L'«UOMO MORTO»
Un meccanismo che distrae ipnotizzando
VEZIO RUGGIERI* - LAURA MARRUCCI**


C'è sempre un certo doloroso stupore per degli studiosi che hanno esaminato da un punto di vista scientifico un processo psicofisiologico e le sue potenziali trasformazioni nella direzione della patologia e del rischio lavorativo, nel veder confermate le proprie previsioni, previsioni peraltro in accordo con la maggior parte della letteratura sull'argomento. Ci riferiamo all'episodio di Crevalcore (l'incidente ferroviario dove persero la vita 17 persone), ma più in generale al rischio di incidenti che la stampa rileva. Le cause di un incidente possono essere molteplici ed è necessario di volta in volta individuare il peso dei diversi fattori causali. Però colpisce come spesso, con una incredibile disinvoltura si parli di «errore umano» concentrando tutta la responsabilità dell'evento sul lavoratore che avrebbe «collaborato», sia pur involontariamente, con un imprevedibile e macabro scherzo del caso. Con il termine errore umano si intende in qualche modo esorcizzare l'accaduto, ridurre le gravi responsabilità di gestione e, paradossalmente, tranquillizzare l'opinione pubblica. Ma non è così! Ci chiediamo se l'opinione pubblica sarebbe più tranquilla se «l'errore umano» invece di essere imprevedibile fosse, nelle circostanze date, in buona misura prevedibile. Ma procediamo con ordine.

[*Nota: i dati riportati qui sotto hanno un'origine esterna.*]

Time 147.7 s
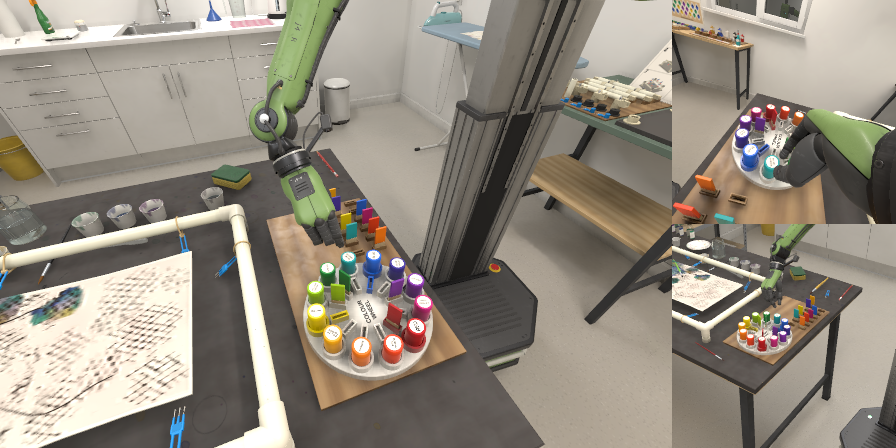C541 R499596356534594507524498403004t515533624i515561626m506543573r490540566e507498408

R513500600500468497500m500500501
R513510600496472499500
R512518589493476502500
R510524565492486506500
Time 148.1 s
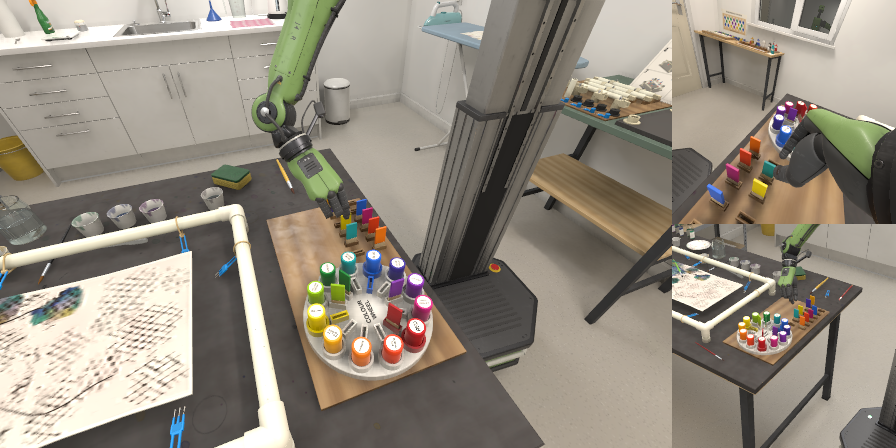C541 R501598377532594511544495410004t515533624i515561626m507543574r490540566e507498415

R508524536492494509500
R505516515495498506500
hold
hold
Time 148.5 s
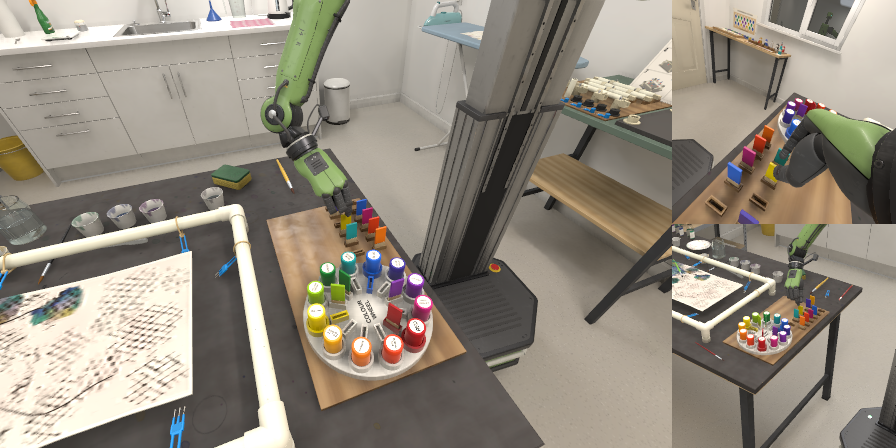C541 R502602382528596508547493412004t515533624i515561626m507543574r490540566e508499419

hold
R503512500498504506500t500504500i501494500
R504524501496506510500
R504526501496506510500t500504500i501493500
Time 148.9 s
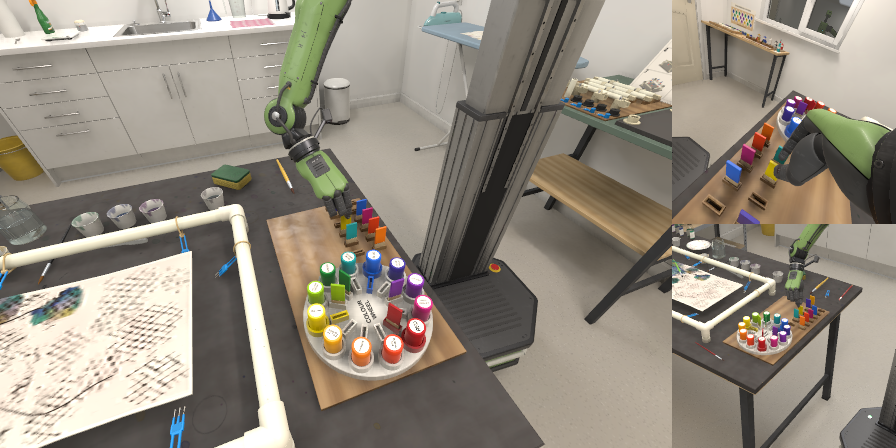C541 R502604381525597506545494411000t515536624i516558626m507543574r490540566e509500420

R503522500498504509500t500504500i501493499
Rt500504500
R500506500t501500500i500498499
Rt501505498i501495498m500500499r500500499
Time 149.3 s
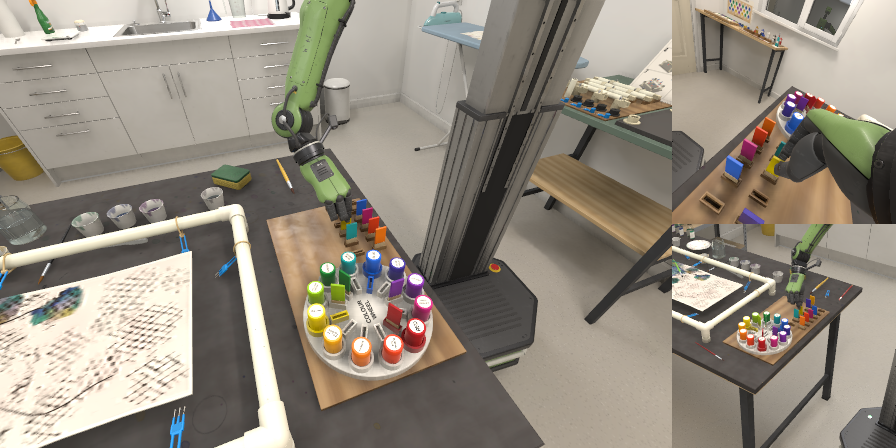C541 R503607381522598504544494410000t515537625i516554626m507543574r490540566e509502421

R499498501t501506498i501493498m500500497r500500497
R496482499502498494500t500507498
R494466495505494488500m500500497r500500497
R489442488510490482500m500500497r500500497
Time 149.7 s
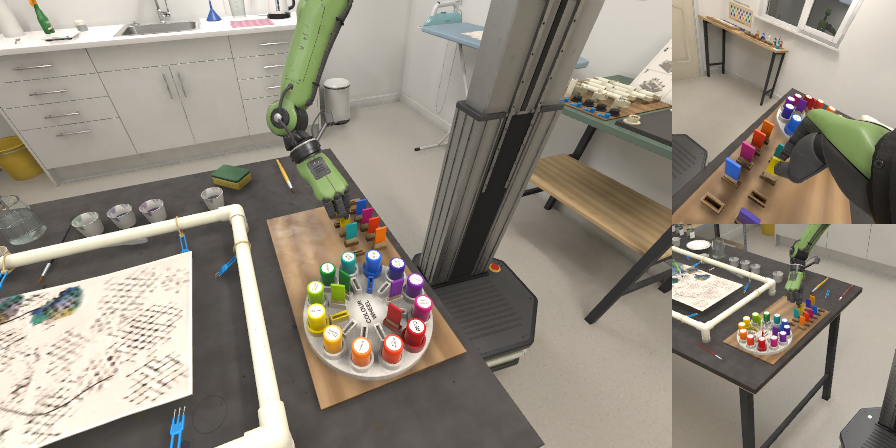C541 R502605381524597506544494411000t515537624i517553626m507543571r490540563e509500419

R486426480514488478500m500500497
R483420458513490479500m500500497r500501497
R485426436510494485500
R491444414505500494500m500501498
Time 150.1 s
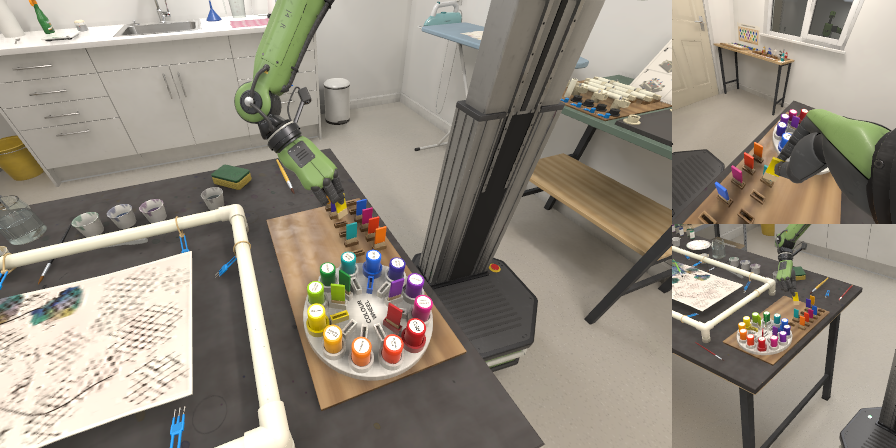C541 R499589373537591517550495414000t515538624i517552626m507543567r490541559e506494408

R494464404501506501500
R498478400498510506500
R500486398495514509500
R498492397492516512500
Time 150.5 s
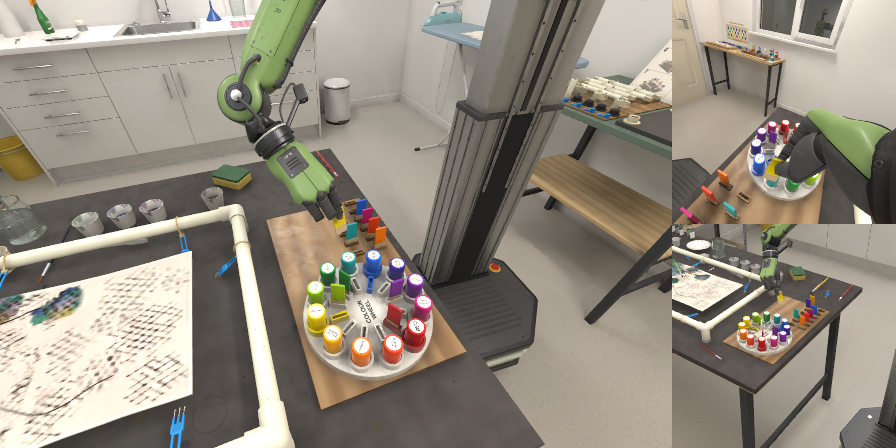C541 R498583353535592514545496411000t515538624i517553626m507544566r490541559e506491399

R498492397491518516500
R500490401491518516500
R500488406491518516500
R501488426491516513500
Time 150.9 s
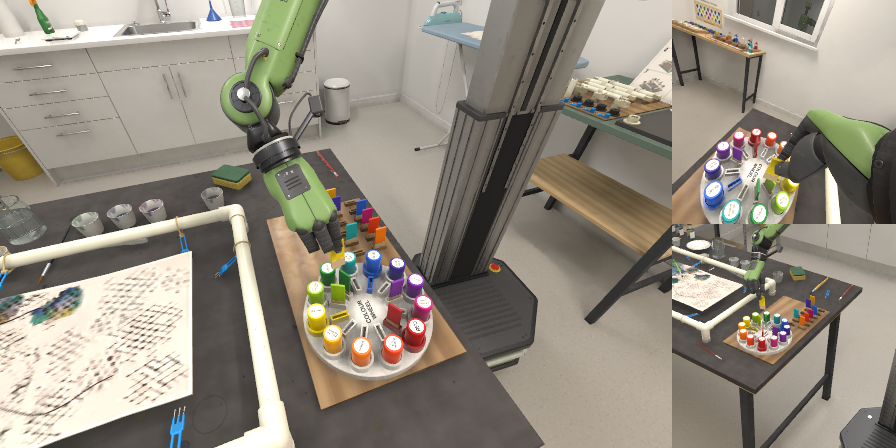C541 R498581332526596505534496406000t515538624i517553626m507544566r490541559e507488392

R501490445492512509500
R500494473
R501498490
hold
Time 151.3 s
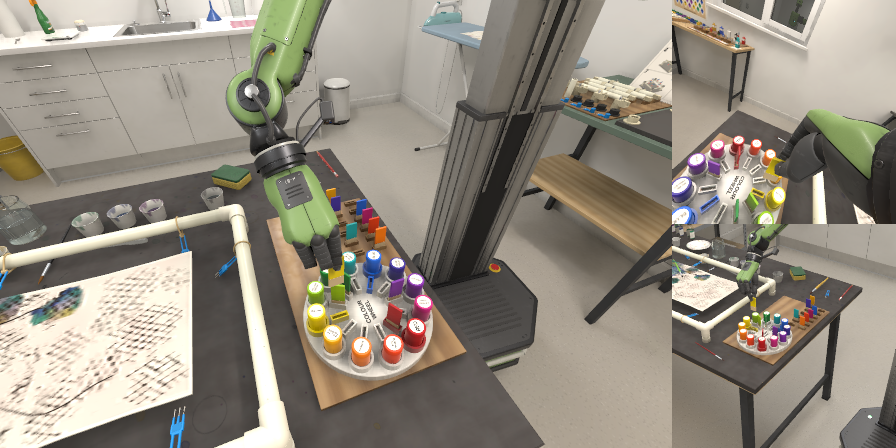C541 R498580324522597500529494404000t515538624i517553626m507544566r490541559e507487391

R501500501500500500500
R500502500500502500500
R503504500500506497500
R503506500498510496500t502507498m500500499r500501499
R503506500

Uno dei processi psicofisici fondamentali che caratterizzano l'attività del macchinista è l'attenzione/vigilanza. Esso è così clamorosamente importante che in passato si affidava la conduzione dei treni a due operatori con funzione di alternanza e di reciproco stimolo. Il problema dell'attenzione/vigilanza è un problema obbiettivo ineludibile, che non riguarda solo il lavoratore e che di fatto anche l'azienda ferrovia cerca di affrontare. Essa si chiede infatti: come è possibile tenere alta l'attenzione del conduttore ed eliminare il rischio? Come è possibile farlo eliminando però una parte del personale, per ragioni di economia gestionale, con l'ausilio di una moderna (!?) tecnologia?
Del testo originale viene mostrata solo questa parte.